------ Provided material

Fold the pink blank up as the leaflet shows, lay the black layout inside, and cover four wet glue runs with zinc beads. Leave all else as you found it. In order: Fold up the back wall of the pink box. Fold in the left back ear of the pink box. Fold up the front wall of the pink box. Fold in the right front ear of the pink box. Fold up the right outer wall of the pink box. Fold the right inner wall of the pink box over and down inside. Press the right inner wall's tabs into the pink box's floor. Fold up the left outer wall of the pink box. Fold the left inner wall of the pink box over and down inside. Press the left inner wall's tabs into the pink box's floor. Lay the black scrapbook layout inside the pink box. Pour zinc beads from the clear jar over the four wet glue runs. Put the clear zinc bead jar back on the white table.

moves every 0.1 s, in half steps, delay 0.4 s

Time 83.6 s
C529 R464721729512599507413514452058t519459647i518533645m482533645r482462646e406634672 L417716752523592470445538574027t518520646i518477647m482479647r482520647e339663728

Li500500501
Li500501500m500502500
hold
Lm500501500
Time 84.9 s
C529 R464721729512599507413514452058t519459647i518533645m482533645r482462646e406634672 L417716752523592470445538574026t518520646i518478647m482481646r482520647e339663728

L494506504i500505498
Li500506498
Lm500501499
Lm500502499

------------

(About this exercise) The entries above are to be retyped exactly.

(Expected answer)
Fold the pink blank up as the leaflet shows, lay the black layout inside, and cover four wet glue runs with zinc beads. Leave all else as you found it. In order: Fold up the back wall of the pink box. Fold in the left back ear of the pink box. Fold up the front wall of the pink box. Fold in the right front ear of the pink box. Fold up the right outer wall of the pink box. Fold the right inner wall of the pink box over and down inside. Press the right inner wall's tabs into the pink box's floor. Fold up the left outer wall of the pink box. Fold the left inner wall of the pink box over and down inside. Press the left inner wall's tabs into the pink box's floor. Lay the black scrapbook layout inside the pink box. Pour zinc beads from the clear jar over the four wet glue runs. Put the clear zinc bead jar back on the white table.

moves every 0.1 s, in half steps, delay 0.4 s

Time 83.6 s
C529 R464721729512599507413514452058t519459647i518533645m482533645r482462646e406634672 L417716752523592470445538574027t518520646i518477647m482479647r482520647e339663728

Li500500501
Li500501500m500502500
hold
Lm500501500
Time 84.9 s
C529 R464721729512599507413514452058t519459647i518533645m482533645r482462646e406634672 L417716752523592470445538574026t518520646i518478647m482481646r482520647e339663728

L494506504i500505498
Li500506498
Lm500501499
Lm500502499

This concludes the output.